Standard solution—Dissolve 20.0 mg of USP Ifosfamide RS in 1.0 mL of alcohol.

Test solution—Dissolve 20 mg of Ifosfamide for Injection in 1.0 mL of alcohol.

Procedure—Apply separately 10 µL each of the Standard solution and the Test solution to a thin-layer chromatographic plate (see Chromatography 〈621〉) coated with a 0.25-mm layer of chromatographic silica gel mixture, allow the spots to dry, and develop the plate in a paper-lined chromatographic chamber equilibrated with Developing solvent for about 15 minutes prior to use. Allow the chromatogram to develop until the solvent front has moved about 15 cm. Remove the plate, mark the solvent front, and air-dry for 5 minutes. Place the plates into a chromatographic chamber containing iodine crystals, and view the spots that develop.

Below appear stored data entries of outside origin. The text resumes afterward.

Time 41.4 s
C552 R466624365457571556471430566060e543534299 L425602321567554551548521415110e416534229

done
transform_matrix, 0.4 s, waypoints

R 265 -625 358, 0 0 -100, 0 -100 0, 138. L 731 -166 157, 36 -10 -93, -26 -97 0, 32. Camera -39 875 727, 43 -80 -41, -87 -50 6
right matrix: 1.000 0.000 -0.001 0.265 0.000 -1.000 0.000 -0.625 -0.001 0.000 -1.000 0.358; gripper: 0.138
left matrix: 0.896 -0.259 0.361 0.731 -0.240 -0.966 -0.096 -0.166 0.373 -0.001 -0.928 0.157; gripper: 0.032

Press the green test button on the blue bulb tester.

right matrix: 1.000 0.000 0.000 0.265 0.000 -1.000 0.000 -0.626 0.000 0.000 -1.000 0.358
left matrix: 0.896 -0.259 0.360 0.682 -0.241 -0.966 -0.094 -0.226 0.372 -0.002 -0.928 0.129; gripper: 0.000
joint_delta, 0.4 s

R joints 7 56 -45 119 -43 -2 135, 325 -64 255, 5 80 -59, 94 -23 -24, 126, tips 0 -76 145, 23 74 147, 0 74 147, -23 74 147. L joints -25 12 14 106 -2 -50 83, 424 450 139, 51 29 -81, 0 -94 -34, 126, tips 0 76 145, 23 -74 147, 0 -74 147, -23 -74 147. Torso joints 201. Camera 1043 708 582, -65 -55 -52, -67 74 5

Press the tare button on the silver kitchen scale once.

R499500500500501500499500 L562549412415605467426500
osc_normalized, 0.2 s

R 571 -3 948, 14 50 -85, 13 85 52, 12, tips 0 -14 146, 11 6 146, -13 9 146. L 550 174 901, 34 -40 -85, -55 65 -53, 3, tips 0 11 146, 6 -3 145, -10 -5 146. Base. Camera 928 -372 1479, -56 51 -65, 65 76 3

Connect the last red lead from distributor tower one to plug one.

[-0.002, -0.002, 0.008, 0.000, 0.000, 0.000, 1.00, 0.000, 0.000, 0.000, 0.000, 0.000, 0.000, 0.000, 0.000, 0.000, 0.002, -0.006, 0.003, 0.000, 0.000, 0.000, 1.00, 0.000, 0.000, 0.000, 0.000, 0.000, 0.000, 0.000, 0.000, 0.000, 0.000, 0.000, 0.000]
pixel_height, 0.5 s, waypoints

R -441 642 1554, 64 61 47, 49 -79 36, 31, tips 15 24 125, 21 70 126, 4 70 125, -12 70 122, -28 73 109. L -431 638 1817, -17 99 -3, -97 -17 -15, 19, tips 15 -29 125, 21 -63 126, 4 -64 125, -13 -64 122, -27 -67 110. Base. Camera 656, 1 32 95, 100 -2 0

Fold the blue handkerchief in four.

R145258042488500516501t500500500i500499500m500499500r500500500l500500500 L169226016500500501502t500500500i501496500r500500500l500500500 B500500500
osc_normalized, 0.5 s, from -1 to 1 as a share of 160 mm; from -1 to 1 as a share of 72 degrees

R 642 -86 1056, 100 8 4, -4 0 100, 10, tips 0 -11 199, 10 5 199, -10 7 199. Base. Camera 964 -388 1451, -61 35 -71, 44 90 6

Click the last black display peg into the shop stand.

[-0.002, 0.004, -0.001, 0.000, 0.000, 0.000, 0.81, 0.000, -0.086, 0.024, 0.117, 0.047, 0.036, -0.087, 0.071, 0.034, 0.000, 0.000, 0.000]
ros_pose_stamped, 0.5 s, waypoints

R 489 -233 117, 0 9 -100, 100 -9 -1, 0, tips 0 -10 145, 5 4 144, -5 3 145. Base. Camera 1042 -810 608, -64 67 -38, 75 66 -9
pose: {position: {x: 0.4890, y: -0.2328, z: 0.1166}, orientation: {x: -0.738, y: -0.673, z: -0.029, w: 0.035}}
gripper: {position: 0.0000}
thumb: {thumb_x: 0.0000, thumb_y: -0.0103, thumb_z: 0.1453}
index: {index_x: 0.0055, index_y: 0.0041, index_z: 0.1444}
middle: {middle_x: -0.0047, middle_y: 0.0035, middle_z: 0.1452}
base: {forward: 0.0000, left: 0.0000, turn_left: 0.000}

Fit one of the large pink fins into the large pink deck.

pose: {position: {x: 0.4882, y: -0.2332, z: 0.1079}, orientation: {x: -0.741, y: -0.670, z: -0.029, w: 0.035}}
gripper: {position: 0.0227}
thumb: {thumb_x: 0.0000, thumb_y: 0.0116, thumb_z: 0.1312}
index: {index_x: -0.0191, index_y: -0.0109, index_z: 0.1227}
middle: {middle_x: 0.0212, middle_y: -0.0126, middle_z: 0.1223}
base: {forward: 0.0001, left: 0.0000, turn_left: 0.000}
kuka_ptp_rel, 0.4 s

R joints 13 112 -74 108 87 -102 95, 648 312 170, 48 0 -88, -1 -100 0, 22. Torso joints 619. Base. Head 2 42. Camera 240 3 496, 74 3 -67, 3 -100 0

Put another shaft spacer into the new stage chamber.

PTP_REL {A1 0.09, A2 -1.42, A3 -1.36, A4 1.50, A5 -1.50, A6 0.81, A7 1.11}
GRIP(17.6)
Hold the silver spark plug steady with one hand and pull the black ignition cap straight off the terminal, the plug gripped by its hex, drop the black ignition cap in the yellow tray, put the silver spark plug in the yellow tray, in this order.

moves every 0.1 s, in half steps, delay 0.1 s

[Note—For better detection, overspray the iodine stain with a mixture of alcohol and water (1:1).]

The Rf value of the principal spot obtained from the Test solution corresponds to that obtained from the Standard solution.

B: The retention time of the major peak in the chromatogram of the Assay preparation corresponds to that of the Standard preparation, both relative to the internal standard, as obtained in the Assay.

Bacterial Endotoxins Test 〈85〉—

It contains not more than 0.125 USP Endotoxin Unit per mg.

pH 〈791〉:

between 4.0 and 7.0 in a solution prepared as directed for Injections and Implanted Drug Products 〈1〉, Specific Tests, Completeness and clarity of solutions, determined 30 minutes after its preparation.

Water Determination, Method I 〈921〉:

not more than 0.3%.

Other requirements—

It meets the requirements for Sterility Tests 〈71〉, Uniformity of Dosage Units 〈905〉, and Labeling 〈7〉, Labels and Labeling for Injectable Products.

2 Assay—

Mobile phase, Internal standard solution, Standard preparation, and Chromatographic system—Prepare as directed in the Assay under Ifosfamide.

Assay preparation—

Select an accurately counted number of containers of Ifosfamide for Injection, the combined contents of which are equivalent to about 6 g of Ifosfamide. Dissolve the contents of each container in water and combine all of the solutions in a 1000-mL volumetric flask. Rinse each container with water, and add the rinsings to the volumetric flask. Dilute with water to volume, and mix. Transfer 10.0 mL of the resulting solution to a 100-mL volumetric flask, add 4.0 mL of Internal standard solution, dilute with water to volume, and mix.

Procedure—

Proceed as directed for Procedure in the Assay under Ifosfamide.

Calculate the quantity, in g, of C₇H₁₅Cl₂N₂O₂P in each container of Ifosfamide for Injection taken by the formula:

10(C/N)(Rᵤ / Rₛ)

in which C is the concentration, in mg per mL, of USP Ifosfamide RS in the Standard preparation;

N is the number of containers selected for the Assay preparation;

and Rᵤ and Rₛ are the ratios of the responses of the ifosfamide peak to the ethylparaben peak obtained from the Assay preparation and the Standard preparation, respectively.